During the last week of August, Oneida Company’s owner approaches the bank for an $99,500 loan to be made on September 2 and repaid on November 30 with annual interest of 16%, for an interest cost of $3,980. The owner plans to increase the store’s inventory by $60,000 during September and needs the loan to pay for inventory acquisitions. The bank’s loan officer needs more information about Oneida’s ability to repay the loan and asks the owner to forecast the store’s November 30 cash position. On September 1, Oneida is expected to have a $4,500 cash balance, $123,200 of accounts receivable, and $100,000 of accounts payable.
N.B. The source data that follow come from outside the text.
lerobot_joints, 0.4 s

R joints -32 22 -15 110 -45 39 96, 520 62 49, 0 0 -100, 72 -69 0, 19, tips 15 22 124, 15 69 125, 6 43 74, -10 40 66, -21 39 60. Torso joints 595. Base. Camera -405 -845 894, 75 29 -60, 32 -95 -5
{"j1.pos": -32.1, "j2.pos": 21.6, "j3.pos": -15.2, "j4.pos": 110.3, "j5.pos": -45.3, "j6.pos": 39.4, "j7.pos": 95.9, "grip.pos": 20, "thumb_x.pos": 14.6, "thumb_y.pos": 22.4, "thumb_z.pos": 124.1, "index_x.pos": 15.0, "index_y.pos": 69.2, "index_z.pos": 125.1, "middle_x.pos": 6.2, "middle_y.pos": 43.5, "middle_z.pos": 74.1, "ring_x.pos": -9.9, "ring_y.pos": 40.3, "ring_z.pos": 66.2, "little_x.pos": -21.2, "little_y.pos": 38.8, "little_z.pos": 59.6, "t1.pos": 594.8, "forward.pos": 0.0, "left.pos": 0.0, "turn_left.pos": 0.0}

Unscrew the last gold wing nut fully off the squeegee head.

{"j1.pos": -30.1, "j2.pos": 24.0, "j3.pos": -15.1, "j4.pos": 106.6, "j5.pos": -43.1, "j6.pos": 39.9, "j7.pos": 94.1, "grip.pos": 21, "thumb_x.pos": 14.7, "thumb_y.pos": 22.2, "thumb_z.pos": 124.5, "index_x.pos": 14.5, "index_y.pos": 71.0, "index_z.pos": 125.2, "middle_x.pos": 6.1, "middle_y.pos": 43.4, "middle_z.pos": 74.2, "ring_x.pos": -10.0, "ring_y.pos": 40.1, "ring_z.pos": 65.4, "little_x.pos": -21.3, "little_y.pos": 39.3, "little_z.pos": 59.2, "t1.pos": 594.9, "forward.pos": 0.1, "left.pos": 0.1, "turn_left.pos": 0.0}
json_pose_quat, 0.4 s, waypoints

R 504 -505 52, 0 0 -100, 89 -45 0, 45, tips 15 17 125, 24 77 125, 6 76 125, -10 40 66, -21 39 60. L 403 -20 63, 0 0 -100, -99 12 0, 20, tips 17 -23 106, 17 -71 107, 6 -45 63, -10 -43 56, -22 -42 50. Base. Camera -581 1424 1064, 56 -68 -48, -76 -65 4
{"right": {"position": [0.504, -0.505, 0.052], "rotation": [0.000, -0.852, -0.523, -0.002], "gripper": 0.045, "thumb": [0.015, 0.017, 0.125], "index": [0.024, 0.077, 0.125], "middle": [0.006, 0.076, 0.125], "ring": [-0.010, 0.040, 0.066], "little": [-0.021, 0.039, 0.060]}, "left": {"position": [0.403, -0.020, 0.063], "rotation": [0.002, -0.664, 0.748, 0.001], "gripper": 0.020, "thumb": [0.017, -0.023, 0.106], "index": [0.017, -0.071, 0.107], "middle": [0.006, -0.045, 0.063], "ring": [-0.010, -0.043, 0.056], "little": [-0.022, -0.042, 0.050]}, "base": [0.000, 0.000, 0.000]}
Its budgeted sales, merchandise purchases, and various cash disbursements for the next three months follow. Budgeted Figures*SeptemberOctoberNovember
Sales$220,000 $425,000 $450,000
Merchandise purchases 225,000 225,000 199,000
Cash disbursements
Payroll 19,700 21,850 23,700
Rent 10,000 10,000 10,000
Other cash expenses 34,400 30,400 20,450
Repayment of bank loan 99,500
Interest on the bank loan 3,980
*Operations began in August; August sales were $160,000 and purchases were $105,000.
The budgeted September merchandise purchases include the inventory increase. All sales are on account. The company predicts that 23% of credit sales is collected in the month of the sale, 47% in the month following the sale, 19% in the second month, 7% in the third, and the remainder is uncollectible. Applying these percents to the August credit sales, for example, shows that $89,300 of the $190,000 will be collected in September, $36,100 in October, and $13,300 in November. All merchandise is purchased on credit; 40% of the balance is paid in the month following a purchase, and the remaining 60% is paid in the second month. For example, of the $125,000 August purchases, $50,000 will be paid in September and $75,000 in October.
Required:
Prepare a cash budget for September, October, and November for Oneida Company. Show supporting calculations as needed.